Le Minnesota pourrait soutenir que d’autres dispositions, le contexte législatif ou des principes d’interprétation restrictive résolvent cette préoccupation. La solidité de cette explication influera sur l’analyse constitutionnelle.
Le deuxième signal est la réplique de xAI, attendue le 17 août. L’entreprise doit aller au-delà d’affirmations générales sur la liberté d’expression et démontrer un préjudice opérationnel concret et immédiat.
Des preuves des changements de produit requis seraient utiles. De même que des exemples clairs de génération d’images licite interdite par la loi.
Cependant, xAI doit concilier ces arguments avec ses propres politiques de sécurité. Si ses conditions interdisent déjà l’activité contestée, l’entreprise doit préciser quelle conduite licite supplémentaire le Minnesota empêche.
La réponse pourrait également décrire les contrôles techniques de Grok. Des éléments précis sur le blocage, la géolocalisation, la modération et les taux de contournement donneraient au tribunal une base plus solide que de simples assurances publiques.
Ces éléments pourraient présenter un risque pour la réputation. Des divulgations détaillées pourraient révéler des faiblesses non résolues ou mettre en évidence l’écart entre le langage des politiques et le comportement du modèle.
Le troisième signal est l’audience du 19 août. Frank examinera la demande d’injonction préliminaire après que les deux parties auront présenté des arguments plus complets.
Une injonction préliminaire suspendrait tout ou partie de l’application de la loi pendant la procédure. Ce résultat affaiblirait l’affirmation du Minnesota selon laquelle sa stratégie au niveau des plateformes respecte les limites constitutionnelles.
Un rejet donnerait à l’État une victoire plus significative que la décision relative à l’ordonnance temporaire. Il pourrait encourager l’adoption de projets de loi similaires dans d’autres États, même si des recours ultérieurs resteraient possibles.
La formulation de toute décision comptera autant que son résultat. Une décision fondée sur les preuves de xAI pourrait avoir une portée limitée, tandis qu’une analyse constitutionnelle directe pourrait influencer de futures lois.
Les développeurs devraient surveiller toute discussion judiciaire sur la faisabilité technique. Les tribunaux doivent de plus en plus évaluer si les filtres, les systèmes de consentement et le géoblocage offrent des alternatives réalistes.
Les responsables de produits d’IA devraient également examiner la manière dont le tribunal traite les modèles à usage général. Une règle conçue pour des applications de déshabillage dédiées peut fonctionner différemment lorsqu’elle est appliquée à un assistant multimodal.
Pour les utilisateurs, la question immédiate est de savoir si le comportement de Grok en matière d’images change au Minnesota. Des restrictions visibles montreraient que le droit de l’État peut influencer la conception des produits avant même qu’un procès ne soit conclu.

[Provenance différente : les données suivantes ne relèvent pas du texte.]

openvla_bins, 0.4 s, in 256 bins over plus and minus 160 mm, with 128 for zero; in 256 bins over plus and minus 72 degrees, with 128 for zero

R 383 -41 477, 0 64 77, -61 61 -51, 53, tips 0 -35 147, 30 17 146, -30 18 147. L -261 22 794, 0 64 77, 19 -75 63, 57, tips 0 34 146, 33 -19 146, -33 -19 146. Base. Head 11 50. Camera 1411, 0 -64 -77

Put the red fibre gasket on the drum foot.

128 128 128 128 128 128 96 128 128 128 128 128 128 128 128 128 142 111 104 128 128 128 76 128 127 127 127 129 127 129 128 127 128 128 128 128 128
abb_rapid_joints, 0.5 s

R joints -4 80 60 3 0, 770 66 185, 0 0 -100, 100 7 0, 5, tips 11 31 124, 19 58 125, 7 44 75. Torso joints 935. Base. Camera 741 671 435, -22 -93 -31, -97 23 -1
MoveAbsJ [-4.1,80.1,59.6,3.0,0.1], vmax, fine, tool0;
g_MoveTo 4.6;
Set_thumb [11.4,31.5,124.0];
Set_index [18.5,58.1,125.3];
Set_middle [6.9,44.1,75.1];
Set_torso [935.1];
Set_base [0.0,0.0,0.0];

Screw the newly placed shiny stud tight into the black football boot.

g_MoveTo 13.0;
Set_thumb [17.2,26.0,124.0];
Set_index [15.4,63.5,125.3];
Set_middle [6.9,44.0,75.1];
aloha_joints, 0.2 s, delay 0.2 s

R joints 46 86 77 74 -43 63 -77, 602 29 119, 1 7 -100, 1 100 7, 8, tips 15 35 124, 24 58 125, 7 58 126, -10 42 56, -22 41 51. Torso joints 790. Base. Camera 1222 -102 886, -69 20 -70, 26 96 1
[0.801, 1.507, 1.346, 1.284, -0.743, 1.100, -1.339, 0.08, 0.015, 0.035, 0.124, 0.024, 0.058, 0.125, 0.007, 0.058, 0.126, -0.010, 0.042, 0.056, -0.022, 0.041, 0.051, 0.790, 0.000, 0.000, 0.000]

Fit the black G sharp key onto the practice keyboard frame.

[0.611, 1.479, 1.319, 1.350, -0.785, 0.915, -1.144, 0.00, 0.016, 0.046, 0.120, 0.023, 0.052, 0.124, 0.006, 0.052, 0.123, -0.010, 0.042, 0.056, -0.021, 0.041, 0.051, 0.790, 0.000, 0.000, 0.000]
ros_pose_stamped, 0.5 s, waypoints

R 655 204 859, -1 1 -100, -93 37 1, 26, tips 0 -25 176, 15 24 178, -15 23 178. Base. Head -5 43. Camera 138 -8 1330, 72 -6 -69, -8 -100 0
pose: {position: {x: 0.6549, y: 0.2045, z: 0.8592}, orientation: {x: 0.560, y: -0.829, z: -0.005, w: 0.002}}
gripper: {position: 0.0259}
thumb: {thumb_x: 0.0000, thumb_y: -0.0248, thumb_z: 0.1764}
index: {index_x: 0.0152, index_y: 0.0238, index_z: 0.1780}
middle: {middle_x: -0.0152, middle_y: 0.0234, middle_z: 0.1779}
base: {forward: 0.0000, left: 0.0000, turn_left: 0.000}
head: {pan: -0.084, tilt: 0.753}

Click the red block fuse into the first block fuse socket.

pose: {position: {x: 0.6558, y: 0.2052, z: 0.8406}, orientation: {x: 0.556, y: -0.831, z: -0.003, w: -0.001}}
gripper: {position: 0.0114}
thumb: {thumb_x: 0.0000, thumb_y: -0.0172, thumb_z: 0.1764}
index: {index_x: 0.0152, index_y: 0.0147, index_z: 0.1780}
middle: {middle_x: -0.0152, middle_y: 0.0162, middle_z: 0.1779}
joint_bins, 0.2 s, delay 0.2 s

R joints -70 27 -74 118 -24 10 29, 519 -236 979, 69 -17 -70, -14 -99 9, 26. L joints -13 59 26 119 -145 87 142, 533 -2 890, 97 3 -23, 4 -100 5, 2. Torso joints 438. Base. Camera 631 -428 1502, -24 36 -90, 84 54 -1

L’absence de changement visible serait plus difficile à interpréter. Cela pourrait signifier que les garde-fous existants répondent à l’évaluation des risques de xAI, ou que l’entreprise s’attend à ce que l’application de la loi reste limitée.
L’histoire du juge sur techmeme a commencé par une ordonnance de deux pages et l’expiration d’un délai d’urgence. Son importance durable dépend de ce que le dossier plus complet révélera sur la responsabilité des plateformes.
La question centrale est désormais pratique : le Minnesota peut-il protéger les personnes contre les abus synthétiques à grande échelle sans imposer une restriction excessivement large et inconstitutionnelle sur les outils de génération d’images ?
Les dépôts d’août et l’audience fourniront la première réponse sérieuse. Les lecteurs devraient évaluer les preuves à l’appui des affirmations de chaque partie, en particulier les détails concernant le consentement, l’application de la loi et les défaillances réelles des garde-fous.